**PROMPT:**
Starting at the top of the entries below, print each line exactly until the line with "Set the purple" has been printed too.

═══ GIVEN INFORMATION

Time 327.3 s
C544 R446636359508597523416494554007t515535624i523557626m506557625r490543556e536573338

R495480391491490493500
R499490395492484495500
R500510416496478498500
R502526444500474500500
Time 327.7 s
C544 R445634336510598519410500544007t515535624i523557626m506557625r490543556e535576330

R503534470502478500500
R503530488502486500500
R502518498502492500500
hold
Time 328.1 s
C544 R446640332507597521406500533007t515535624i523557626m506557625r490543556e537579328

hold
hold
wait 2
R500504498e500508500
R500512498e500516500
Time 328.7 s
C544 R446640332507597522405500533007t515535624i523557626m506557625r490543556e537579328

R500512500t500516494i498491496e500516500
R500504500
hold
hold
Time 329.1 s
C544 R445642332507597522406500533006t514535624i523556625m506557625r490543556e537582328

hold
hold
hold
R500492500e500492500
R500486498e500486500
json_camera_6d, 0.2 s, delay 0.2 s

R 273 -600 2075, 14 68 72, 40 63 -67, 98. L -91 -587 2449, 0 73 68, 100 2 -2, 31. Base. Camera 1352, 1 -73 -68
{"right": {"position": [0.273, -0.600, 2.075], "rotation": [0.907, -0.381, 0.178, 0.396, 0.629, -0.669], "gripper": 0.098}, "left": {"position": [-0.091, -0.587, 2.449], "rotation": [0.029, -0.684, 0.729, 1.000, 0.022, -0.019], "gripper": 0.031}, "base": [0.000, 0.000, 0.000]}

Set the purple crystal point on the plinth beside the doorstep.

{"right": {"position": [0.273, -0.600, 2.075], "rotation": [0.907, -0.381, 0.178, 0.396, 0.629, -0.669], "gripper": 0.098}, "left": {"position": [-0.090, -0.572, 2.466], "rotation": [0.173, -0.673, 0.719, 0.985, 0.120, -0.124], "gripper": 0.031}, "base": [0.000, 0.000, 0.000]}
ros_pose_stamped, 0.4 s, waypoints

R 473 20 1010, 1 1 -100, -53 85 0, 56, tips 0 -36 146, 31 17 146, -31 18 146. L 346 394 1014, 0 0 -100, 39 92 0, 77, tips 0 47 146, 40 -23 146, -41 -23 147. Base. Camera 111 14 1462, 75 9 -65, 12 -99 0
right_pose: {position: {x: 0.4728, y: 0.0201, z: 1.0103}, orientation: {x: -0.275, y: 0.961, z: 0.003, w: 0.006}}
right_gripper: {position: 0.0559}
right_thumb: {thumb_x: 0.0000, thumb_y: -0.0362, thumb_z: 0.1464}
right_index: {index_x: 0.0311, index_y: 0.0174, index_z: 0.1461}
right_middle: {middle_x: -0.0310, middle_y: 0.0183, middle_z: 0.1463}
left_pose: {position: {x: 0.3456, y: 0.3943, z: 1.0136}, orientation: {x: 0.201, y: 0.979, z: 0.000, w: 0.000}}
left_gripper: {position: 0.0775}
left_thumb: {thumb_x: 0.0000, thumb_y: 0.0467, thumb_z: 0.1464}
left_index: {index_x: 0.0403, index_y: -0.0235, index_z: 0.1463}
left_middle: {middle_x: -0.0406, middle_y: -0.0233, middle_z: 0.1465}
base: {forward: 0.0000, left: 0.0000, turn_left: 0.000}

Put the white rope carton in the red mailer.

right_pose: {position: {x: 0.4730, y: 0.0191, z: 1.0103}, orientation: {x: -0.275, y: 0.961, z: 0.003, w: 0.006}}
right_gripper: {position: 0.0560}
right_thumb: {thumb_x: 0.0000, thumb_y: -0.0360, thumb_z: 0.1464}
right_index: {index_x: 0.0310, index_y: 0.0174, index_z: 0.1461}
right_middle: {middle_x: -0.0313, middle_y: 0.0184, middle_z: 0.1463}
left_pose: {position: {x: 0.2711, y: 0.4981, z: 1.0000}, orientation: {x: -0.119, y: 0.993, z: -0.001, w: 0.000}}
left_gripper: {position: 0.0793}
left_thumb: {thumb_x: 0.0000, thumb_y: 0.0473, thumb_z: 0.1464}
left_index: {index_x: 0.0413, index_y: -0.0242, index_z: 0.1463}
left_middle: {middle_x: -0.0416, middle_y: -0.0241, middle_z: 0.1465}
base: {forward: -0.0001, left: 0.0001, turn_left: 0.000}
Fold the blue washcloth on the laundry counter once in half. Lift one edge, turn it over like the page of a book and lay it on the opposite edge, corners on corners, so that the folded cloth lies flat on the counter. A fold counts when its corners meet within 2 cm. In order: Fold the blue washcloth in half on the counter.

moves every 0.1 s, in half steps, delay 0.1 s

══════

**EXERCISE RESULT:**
Time 327.3 s
C544 R446636359508597523416494554007t515535624i523557626m506557625r490543556e536573338

R495480391491490493500
R499490395492484495500
R500510416496478498500
R502526444500474500500
Time 327.7 s
C544 R445634336510598519410500544007t515535624i523557626m506557625r490543556e535576330

R503534470502478500500
R503530488502486500500
R502518498502492500500
hold
Time 328.1 s
C544 R446640332507597521406500533007t515535624i523557626m506557625r490543556e537579328

hold
hold
wait 2
R500504498e500508500
R500512498e500516500
Time 328.7 s
C544 R446640332507597522405500533007t515535624i523557626m506557625r490543556e537579328

R500512500t500516494i498491496e500516500
R500504500
hold
hold
Time 329.1 s
C544 R445642332507597522406500533006t514535624i523556625m506557625r490543556e537582328

hold
hold
hold
R500492500e500492500
R500486498e500486500
json_camera_6d, 0.2 s, delay 0.2 s

R 273 -600 2075, 14 68 72, 40 63 -67, 98. L -91 -587 2449, 0 73 68, 100 2 -2, 31. Base. Camera 1352, 1 -73 -68
{"right": {"position": [0.273, -0.600, 2.075], "rotation": [0.907, -0.381, 0.178, 0.396, 0.629, -0.669], "gripper": 0.098}, "left": {"position": [-0.091, -0.587, 2.449], "rotation": [0.029, -0.684, 0.729, 1.000, 0.022, -0.019], "gripper": 0.031}, "base": [0.000, 0.000, 0.000]}

Set the purple crystal point on the plinth beside the doorstep.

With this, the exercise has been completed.